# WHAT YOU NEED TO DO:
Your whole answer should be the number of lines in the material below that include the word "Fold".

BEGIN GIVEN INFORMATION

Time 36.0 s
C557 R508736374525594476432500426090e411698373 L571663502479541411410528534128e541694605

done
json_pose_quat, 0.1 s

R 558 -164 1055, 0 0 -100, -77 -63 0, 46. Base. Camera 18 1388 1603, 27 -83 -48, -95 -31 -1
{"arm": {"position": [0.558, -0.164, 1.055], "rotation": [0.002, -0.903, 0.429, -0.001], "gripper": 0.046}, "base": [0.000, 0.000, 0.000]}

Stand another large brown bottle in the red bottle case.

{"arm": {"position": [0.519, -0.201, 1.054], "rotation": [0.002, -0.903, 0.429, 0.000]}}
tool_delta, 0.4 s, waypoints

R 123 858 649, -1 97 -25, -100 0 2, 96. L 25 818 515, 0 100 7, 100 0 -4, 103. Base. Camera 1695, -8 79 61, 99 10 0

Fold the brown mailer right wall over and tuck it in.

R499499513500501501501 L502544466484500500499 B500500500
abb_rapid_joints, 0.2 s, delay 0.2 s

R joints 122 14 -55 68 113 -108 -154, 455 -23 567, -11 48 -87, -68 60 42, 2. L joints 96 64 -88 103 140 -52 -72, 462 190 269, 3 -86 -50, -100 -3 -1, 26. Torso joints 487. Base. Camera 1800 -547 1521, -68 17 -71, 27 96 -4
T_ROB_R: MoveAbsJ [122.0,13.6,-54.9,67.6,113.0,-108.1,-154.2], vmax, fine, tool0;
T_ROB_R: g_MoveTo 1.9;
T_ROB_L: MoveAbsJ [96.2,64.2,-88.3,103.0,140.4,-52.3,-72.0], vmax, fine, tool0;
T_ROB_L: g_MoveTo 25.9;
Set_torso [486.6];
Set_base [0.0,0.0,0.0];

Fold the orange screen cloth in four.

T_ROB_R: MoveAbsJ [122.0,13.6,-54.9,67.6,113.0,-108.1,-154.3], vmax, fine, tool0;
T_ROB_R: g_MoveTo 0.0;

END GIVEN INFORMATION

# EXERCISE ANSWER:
2